Estudiante

 

Era el mejor en su salón de clases. Estaba ahí porque sus padres asumieron el compromiso de darle una buena educación y meterlo en un plantel privado para que cursara la preparatoria. Era una escuela lujosa, de instalaciones deportivas verdes, limpias, edificios nuevos y en buen estado.

Él era brillante como alumno. Una vez que empezó a demostrar de lo que era capaz, los otros jóvenes iniciaron un acercamiento para que los ayudara con las tareas, hicieran trabajos en equipo y los asesorara en exámenes y proyectos escolares que no entendían: ellos andaban en la farándula buchona, los carros deportivos y nuevos, las camisas versach, las troconas y la pólvora, y los teléfonos aifon.

Metido en las tareas, los exámenes, repasar la clase de hoy por si el maestro pregunta mañana, él homenajeaba el esfuerzo que hacían sus padres para pagar la mensualidad, la colegiatura, la inscripción, la cuota, esto y aquello. No los voy a decepcionar, madrecita. Así le decía a su mamá, cuando la veía hacendosa en la cocina, preparando guisos que le habían pedido y pagado por adelantado. Ella volteaba: la frente con goteras, malpeinada en ese trajinar entre sartenes y ollas y tablas para picar verdura, le sonreía tiernamente, ablandaba el rostro, y le respondía yo sé que sí hijo. Lo sé.

A su padre casi no lo veía. De un trabajo se iba a otro. De un cliente brincaba a la oficina de uno nuevo que le había encargado que revisara minuciosamente la contabilidad. Auditorías, declaraciones fiscales, juicios tributarios, recuperación de impuestos y vericuetos evasivos, eran sus chambas. En la mañana, apenas el saludo y ahí nos vemos hijo, échale ganas. Suerte, papá. Y en la noche a los dos les ganaba el cansancio, las ganas de alcanzar la cama y cerrar los ojos para restaurar energías.
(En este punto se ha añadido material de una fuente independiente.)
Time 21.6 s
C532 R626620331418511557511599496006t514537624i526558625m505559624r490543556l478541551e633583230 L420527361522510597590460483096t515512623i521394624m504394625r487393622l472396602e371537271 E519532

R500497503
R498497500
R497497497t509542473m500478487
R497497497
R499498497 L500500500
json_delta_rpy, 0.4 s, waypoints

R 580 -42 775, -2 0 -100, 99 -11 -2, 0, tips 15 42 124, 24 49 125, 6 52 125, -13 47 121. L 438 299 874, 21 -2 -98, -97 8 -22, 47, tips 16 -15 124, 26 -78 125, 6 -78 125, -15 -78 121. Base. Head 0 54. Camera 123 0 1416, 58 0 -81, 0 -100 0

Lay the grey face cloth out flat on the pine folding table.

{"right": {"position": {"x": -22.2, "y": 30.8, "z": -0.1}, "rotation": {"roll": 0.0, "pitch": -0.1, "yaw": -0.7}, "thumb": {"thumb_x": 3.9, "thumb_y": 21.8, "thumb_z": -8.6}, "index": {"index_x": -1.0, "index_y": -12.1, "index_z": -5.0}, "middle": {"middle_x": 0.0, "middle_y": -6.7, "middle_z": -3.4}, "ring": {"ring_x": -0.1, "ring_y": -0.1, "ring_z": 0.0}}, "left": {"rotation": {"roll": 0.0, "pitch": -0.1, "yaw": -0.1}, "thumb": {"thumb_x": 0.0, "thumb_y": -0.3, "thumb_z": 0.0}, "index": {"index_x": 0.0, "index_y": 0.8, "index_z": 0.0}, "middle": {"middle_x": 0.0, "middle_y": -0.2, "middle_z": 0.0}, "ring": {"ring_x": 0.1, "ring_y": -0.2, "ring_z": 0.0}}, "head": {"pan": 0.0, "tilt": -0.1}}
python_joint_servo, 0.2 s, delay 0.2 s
Pero la vida tiene celadas, coqueteos, guiños. Las sombras esperan y alcanzan. Fangos que emboscan vestidos de suelo firme. Entró a esas mansiones de mármol y acero, y se subió a los camaros y mercedes y bemedobleu. Le empezaron a gustar las fiestas sin fin, las morras automáticas y con alcancías carmesí: la vida en el carril rápido se hizo más común que las tareas y el estudio. Y aquellos laberintos de altas velocidades lo llevaron a un callejón sin salida.

Antes de que se diera cuenta, aquellos ya traían las armas fajadas y cortaban cartucho. Qué pasa, preguntó. Nada morro, tú no la hagas de pedo. Puro cotorreo. Y cuando pestañearon ya tenían el tiger enfrente y los calibre cincuenta apuntándolos. Eran los del antisecuestros, esos que ordenaban que salieran, que levantaran las manos, que estaban detenidos. Por qué, gritó él. No te hagas pendejo, ustedes fueron los del secuestro.